Carneade, chi è costui? -‘cccazzo ne so, se non lo sai tu, che hai scritto la storia.....
il sole è alto, pieno, rotondo. Per qualcuno è domenica mattina. Per qualcun altro è ancora sabato. La cosa più importante e rilevante di oggi, sabato, chè io sono ancora legato in senso spazio-temporale, ma più che altro in senso temporale, al sabato, è che oggi si sono sposati andrea e joana, in quel di lisbona, in un monastero che se non mi sbaglio già ospitò l’analogo evento dei genitori di lei. Sono con voi, amici.
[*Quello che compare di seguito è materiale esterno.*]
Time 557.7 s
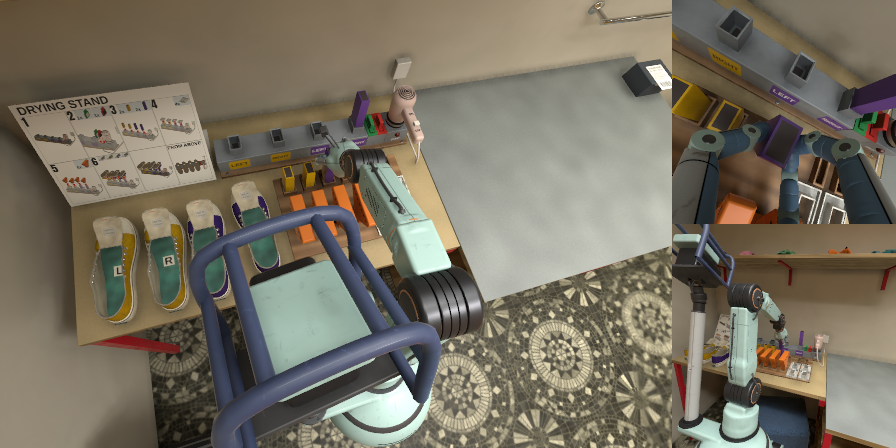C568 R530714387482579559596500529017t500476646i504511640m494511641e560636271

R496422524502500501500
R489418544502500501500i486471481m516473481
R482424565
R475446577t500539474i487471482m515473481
Madame fauve mi si struscia sulle gambe, vieni qua, miciona mia bella.... Alla fine cri me l’ha data. Che poi ce l’aveva con me solo perchè l’altro giorno sono uscito a cena con lei, dopo settimane che non ci si vedeva, un po’ perchè ero senza macchina e un po’ perchè ero impegnato a studiare, e a mezzanotte ero tanto stanco da pensar bene di tornarmene a padova, e non stare a dormire da lei, e dico dormire, ma abbiamo capito tutti, e lei dice io ti sto aspettando da tre settimane, e tu te ne vai, ma poi come fai, io credo che tu c’hai un’altra donna, ma io dico cri guardami bene ma chi vuoi che venga con me, ma dai, e forse ci crede però c’è rimasta male. E poi sono andato a vr e me la sono portata via, la mia miciona. Da quando sta da cri, non si mai più fatta avvicinare neanche per una carezzina, beh arrivo pareva che se lo sentisse che veniva a stare da me per qualche giorno perchè poi è una gattina incredibilmente stupefacente e si viene a strusciare e io penso che è perchè comunque è femmina e quindi si porta dentro un qualcosa di zoccola va bene così, tanto.... che poi è tutta contenta di stare qui da me, sapete, una volta viveva qui, poi è andata a vivere con cri, ma ogni tanto torna da me, e adesso che è estate sta bene, lei, da me, e continua a dire miao che bene si sta qui, e poi miao che frescolino c’è qui, e miao wow miao fatto bene a portarmi via miao lei non c’ha l’aria condizionata e mi tocca star sveglia le notti miao ti voglio bene miao miao non farmi più andar via micia lo sai ti terrei ma cri ormai ti vuole bene non sopporterebbe di privarsi di te.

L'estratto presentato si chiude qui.